Sortir une formule ou une figure sous forme de fichier image est ce que LaTeX fait le moins bien, pour une raison toute simple : l'unité de sortie de LaTeX est la page. À la mesure, une feuille A4 fait 595 × 842 pt, alors que la ligne d'intégrale de Gauss qui s'y trouve n'occupe que 86 × 28 pt. Plus de 99 % de l'écart est du papier blanc dont personne ne veut. On voulait simplement coller une équation dans PowerPoint, Keynote, Word ou une page web, et c'est une bataille contre les marges qui commence. Cette page traite des trois outils qui gagnent cette bataille — la classe standalone, qui rogne à l'intérieur de LaTeX, pdfcrop, qui rogne un PDF déjà produit, et dvisvgm, qui convertit en SVG — ainsi que de TeX2img, l'application graphique qui enveloppe le tout.
La classe standalone : rogner au contenu depuis LaTeX
La réponse la plus directe est la classe standalone. Écrivez \documentclass{standalone} au lieu de \documentclass{article} et la page se réduit à la boîte englobante du corps, produisant un PDF d'une page rogné exactement au contenu. L'intégrale de Gauss du début, composée avec border=2pt, donne 85,8 × 28,0 pt : sur les 595 × 842 pt d'un A4, le papier inutile a totalement disparu. L'auteur est Martin Scharrer ; TeX Live 2024 contient la v1.3b (2022/10/10).
% pdflatex figure.tex -> a one-page PDF cropped to the formula
\documentclass[border=2pt]{standalone}
\usepackage{amsmath}
\begin{document}
$\displaystyle \int_{-\infty}^{\infty} e^{-x^2}\,dx = \sqrt{\pi}$
\end{document}Retirons ici une option très recopiée mais sans effet : \documentclass[preview]{standalone} ne change rien, car preview est le réglage par défaut de standalone. En lisant le fichier de classe, on voit que preview est déjà vrai avant le traitement des options ; c'est l'option inverse, crop, qui a du sens. (Demander crop désactive preview et bascule sur un rognage qui n'utilise pas le paquet preview — la porte de sortie lorsque preview fait des siennes sous XeLaTeX.) Les marges se donnent avec border= : une valeur vaut pour les quatre côtés, deux signifient « gauche-droite / haut-bas », quatre valent gauche, bas, droite, haut dans cet ordre. La valeur par défaut est 0,50001 bp : même par défaut, il reste un cheveu de marge.

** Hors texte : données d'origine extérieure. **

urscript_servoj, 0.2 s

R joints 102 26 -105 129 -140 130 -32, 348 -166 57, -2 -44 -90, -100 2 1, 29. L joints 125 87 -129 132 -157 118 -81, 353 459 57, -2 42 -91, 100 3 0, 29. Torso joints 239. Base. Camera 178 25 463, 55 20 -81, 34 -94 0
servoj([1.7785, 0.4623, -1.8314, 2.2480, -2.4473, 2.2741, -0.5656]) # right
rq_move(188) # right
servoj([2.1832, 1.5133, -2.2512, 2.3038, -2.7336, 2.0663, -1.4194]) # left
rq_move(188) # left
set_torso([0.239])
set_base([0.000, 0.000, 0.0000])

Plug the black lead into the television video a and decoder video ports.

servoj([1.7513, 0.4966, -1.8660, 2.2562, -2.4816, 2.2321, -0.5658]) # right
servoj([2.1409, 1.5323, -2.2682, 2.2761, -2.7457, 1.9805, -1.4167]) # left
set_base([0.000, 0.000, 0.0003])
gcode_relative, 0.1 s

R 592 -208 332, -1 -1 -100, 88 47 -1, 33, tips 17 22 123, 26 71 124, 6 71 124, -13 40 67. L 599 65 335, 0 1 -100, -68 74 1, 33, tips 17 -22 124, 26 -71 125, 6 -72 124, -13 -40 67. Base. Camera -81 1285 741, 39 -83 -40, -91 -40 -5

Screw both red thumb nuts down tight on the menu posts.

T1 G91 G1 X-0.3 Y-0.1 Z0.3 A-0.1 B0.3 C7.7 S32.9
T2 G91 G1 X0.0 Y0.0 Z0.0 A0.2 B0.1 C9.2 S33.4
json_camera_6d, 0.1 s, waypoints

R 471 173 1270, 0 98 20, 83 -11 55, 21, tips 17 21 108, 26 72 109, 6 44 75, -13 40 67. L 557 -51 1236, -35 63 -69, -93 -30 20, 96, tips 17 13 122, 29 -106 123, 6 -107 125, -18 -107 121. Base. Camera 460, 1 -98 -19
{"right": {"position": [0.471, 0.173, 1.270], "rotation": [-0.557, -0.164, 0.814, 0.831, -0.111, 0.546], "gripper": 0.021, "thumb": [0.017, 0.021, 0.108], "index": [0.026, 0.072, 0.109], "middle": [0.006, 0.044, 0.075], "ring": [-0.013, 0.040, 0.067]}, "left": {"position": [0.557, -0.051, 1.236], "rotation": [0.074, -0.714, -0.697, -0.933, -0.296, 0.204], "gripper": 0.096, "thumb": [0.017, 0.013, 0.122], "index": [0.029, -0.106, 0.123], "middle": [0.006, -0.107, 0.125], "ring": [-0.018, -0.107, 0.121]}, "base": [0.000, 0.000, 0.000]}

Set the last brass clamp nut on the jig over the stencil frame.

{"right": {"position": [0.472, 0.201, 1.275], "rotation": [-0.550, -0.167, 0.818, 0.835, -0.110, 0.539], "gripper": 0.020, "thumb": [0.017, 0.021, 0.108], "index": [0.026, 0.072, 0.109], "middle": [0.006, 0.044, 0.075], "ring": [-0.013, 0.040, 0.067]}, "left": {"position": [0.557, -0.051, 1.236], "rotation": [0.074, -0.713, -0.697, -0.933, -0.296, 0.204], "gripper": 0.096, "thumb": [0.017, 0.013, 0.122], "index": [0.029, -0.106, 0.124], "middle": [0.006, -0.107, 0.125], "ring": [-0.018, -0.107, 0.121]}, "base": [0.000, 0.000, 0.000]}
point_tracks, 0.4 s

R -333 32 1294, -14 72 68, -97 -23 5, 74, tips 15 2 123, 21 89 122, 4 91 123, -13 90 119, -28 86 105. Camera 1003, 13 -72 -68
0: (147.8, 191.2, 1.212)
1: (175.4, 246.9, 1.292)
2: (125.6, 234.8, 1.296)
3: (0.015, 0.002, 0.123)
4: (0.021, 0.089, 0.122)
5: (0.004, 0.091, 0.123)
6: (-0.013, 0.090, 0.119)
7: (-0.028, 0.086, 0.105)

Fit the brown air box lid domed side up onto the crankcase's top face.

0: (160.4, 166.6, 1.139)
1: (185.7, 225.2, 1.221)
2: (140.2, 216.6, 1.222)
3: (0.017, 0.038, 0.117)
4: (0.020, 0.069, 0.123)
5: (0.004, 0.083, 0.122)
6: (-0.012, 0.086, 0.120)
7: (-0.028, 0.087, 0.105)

L'origine de ce preview est plutôt savoureuse. standalone rogne en chargeant en interne le paquet preview — et preview.sty fait partie d'AUCTeX / preview-latex, précisément le code qui permet à Emacs d'afficher une formule composée directement dans le tampon que l'on édite. Une mécanique conçue pour extraire une formule d'un document au profit d'un éditeur se révèle être exactement celle qu'il faut pour l'extraire au profit d'une diapositive. TeX Live 2024 contient la v13.3 (2024/01/17).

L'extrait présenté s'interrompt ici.